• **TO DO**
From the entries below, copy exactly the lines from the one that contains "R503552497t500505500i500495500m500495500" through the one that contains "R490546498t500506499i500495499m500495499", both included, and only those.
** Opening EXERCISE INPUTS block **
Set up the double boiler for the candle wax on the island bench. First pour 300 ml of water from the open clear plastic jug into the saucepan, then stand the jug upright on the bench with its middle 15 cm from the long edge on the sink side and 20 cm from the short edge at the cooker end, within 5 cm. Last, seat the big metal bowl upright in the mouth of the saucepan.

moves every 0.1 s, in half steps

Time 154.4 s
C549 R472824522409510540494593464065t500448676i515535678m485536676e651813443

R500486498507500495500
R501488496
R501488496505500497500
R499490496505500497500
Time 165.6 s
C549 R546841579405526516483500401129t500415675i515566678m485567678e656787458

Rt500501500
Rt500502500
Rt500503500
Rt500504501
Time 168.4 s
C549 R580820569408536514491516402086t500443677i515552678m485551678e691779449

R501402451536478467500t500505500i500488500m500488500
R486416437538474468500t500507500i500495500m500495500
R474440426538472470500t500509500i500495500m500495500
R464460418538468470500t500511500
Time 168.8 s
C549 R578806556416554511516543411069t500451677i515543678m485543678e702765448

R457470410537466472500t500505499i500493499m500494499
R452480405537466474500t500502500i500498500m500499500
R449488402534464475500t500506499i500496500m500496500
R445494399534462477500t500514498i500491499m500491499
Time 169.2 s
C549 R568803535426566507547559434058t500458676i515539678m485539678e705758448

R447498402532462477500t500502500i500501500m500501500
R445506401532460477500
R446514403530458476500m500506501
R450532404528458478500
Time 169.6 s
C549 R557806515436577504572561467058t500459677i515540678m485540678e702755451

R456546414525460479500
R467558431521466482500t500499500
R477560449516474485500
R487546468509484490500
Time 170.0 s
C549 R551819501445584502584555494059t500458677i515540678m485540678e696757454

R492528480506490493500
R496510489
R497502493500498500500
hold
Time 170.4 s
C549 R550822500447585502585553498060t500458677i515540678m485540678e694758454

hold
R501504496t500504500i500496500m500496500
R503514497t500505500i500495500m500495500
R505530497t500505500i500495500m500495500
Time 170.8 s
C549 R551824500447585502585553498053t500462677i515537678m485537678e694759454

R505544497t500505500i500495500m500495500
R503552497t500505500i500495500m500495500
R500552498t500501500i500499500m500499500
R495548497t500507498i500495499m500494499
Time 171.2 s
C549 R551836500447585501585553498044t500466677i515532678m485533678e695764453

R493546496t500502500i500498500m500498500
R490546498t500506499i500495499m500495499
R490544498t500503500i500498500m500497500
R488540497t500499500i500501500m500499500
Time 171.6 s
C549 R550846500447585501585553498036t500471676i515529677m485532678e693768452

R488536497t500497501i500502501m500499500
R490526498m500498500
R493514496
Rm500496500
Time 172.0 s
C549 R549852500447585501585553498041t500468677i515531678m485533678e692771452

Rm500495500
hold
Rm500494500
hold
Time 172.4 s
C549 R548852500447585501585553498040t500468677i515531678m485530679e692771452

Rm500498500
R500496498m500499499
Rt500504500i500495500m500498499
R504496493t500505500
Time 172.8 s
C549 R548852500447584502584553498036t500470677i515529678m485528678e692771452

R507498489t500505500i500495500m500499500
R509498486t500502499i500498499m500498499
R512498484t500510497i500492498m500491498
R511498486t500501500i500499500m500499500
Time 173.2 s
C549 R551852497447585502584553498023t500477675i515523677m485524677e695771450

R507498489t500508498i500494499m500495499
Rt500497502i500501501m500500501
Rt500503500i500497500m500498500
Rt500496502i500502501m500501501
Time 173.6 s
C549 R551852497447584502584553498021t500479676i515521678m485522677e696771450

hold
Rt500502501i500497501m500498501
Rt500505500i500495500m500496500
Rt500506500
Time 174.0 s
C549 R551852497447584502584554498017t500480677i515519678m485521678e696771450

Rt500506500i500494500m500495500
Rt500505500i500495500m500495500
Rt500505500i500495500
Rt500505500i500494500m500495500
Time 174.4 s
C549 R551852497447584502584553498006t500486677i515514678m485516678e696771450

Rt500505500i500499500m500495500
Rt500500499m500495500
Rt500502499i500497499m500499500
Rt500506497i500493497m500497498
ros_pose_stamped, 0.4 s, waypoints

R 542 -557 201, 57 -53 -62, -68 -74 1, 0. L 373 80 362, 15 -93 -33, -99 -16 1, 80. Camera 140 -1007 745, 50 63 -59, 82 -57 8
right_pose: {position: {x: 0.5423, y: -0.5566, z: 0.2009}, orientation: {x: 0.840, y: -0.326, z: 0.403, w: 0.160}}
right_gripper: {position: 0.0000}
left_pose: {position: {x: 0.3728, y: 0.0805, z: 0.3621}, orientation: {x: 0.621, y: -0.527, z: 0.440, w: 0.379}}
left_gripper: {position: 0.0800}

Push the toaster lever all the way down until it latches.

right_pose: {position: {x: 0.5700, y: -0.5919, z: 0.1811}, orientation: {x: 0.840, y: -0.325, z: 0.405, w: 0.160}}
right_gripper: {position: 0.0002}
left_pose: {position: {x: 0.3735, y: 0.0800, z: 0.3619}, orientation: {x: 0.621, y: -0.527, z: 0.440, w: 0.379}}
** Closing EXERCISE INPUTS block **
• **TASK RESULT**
R503552497t500505500i500495500m500495500
R500552498t500501500i500499500m500499500
R495548497t500507498i500495499m500494499
Time 171.2 s
C549 R551836500447585501585553498044t500466677i515532678m485533678e695764453

R493546496t500502500i500498500m500498500
R490546498t500506499i500495499m500495499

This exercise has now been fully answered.